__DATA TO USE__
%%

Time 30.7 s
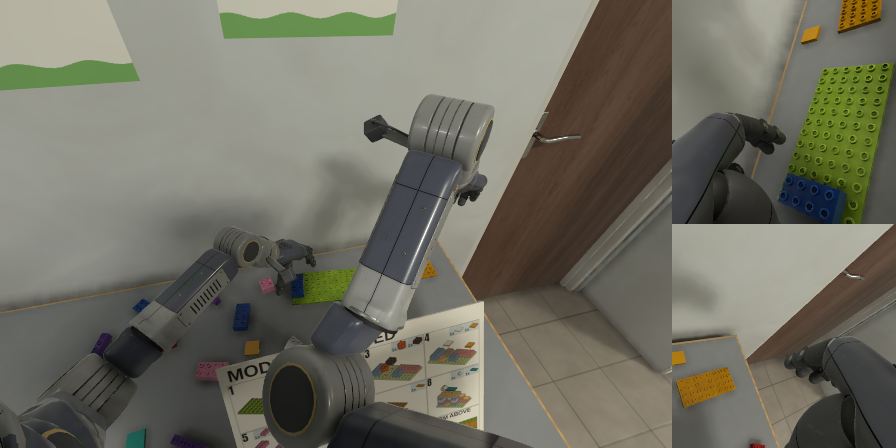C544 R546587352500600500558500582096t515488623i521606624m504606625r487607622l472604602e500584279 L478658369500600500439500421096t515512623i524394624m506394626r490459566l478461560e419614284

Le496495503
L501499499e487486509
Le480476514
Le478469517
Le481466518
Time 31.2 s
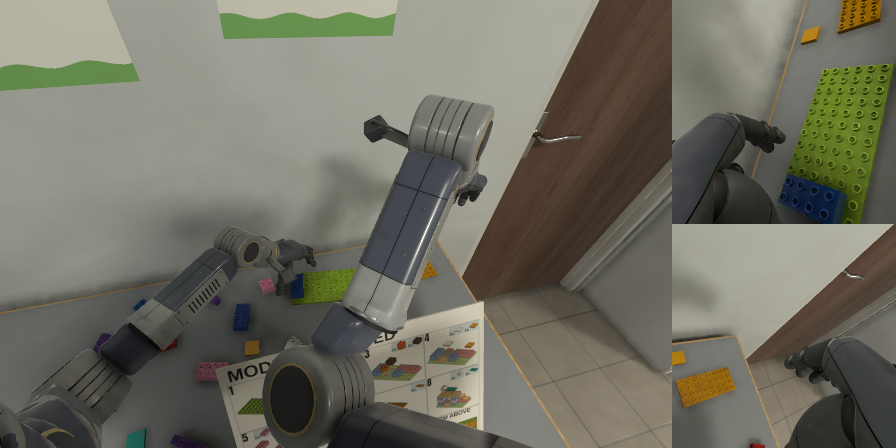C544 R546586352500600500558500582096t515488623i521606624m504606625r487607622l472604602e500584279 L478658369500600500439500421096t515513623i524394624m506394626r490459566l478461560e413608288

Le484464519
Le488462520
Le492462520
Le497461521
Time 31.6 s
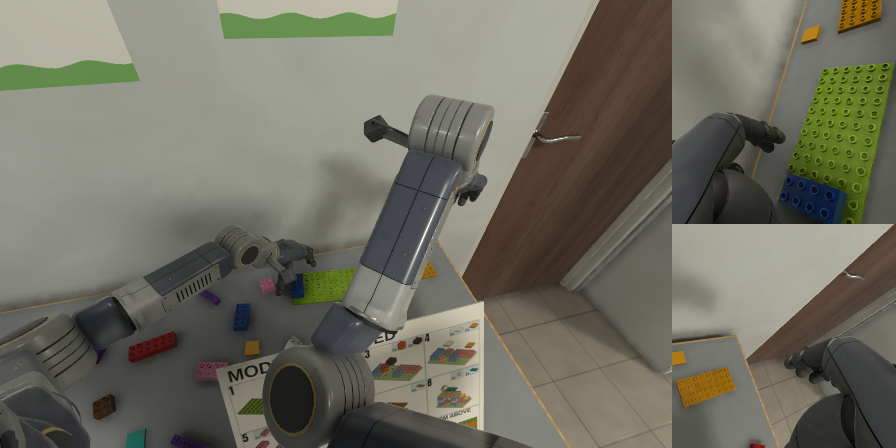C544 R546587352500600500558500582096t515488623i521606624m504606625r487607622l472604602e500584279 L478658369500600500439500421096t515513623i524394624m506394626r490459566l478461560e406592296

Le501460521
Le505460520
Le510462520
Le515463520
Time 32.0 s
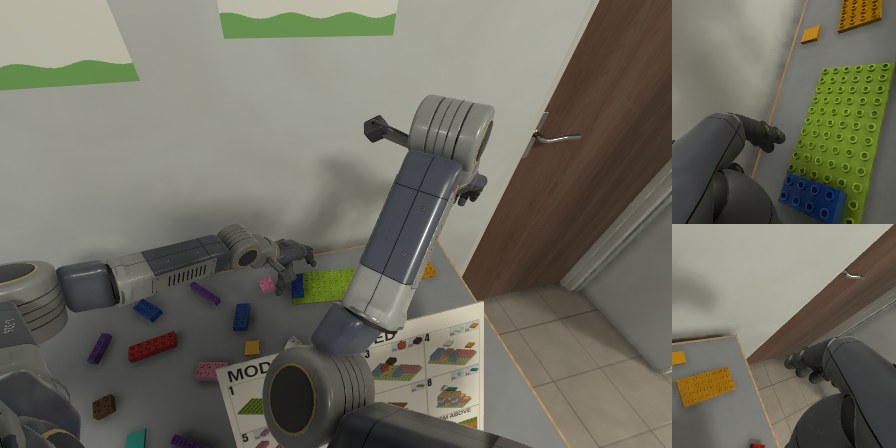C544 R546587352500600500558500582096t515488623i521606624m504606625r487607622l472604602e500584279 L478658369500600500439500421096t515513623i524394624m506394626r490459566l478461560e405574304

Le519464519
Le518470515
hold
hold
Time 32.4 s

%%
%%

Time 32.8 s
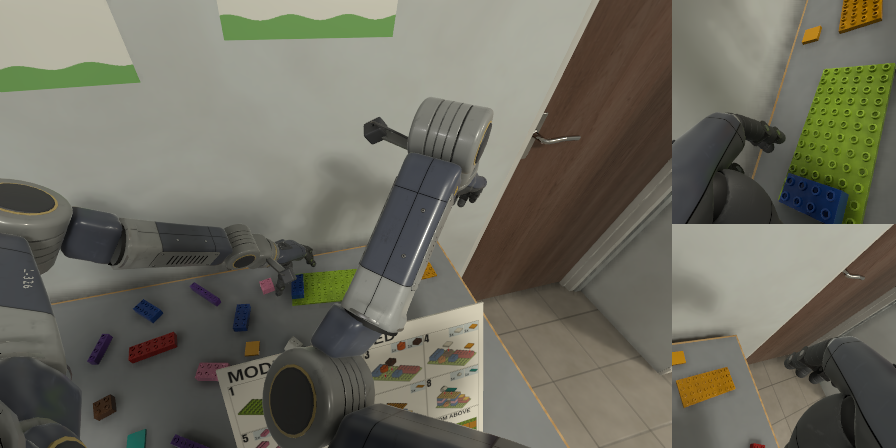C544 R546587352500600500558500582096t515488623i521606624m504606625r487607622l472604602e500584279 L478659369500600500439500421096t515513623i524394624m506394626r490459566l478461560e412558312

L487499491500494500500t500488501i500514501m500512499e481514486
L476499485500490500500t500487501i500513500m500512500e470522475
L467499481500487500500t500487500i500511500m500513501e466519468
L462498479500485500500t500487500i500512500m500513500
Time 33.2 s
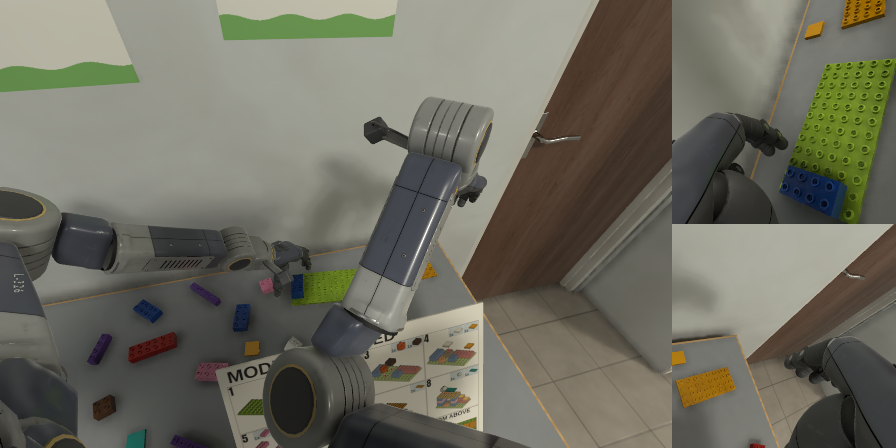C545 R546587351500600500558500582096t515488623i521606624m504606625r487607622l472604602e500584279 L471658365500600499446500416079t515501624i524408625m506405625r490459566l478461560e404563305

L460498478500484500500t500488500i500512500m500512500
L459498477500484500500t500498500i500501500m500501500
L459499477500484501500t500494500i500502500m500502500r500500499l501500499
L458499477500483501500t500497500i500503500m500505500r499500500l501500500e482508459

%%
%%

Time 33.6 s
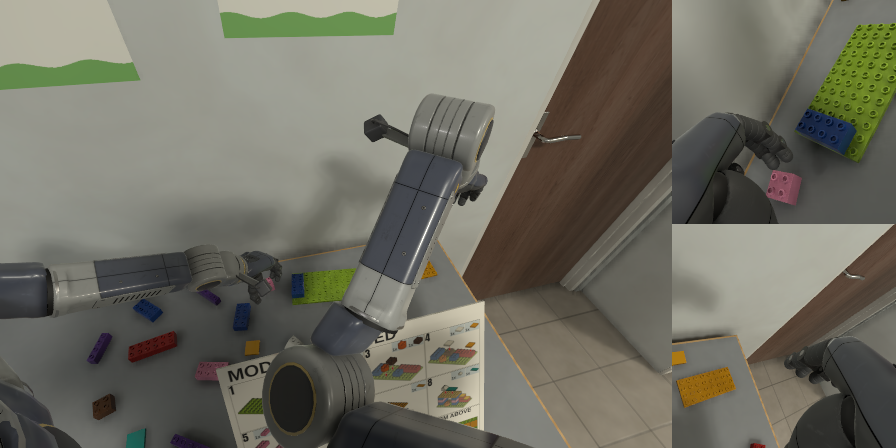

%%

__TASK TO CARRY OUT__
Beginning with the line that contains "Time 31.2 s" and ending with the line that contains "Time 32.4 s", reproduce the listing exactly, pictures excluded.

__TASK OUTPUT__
Time 31.2 s
C544 R546586352500600500558500582096t515488623i521606624m504606625r487607622l472604602e500584279 L478658369500600500439500421096t515513623i524394624m506394626r490459566l478461560e413608288

Le484464519
Le488462520
Le492462520
Le497461521
Time 31.6 s
C544 R546587352500600500558500582096t515488623i521606624m504606625r487607622l472604602e500584279 L478658369500600500439500421096t515513623i524394624m506394626r490459566l478461560e406592296

Le501460521
Le505460520
Le510462520
Le515463520
Time 32.0 s
C544 R546587352500600500558500582096t515488623i521606624m504606625r487607622l472604602e500584279 L478658369500600500439500421096t515513623i524394624m506394626r490459566l478461560e405574304

Le519464519
Le518470515
hold
hold
Time 32.4 s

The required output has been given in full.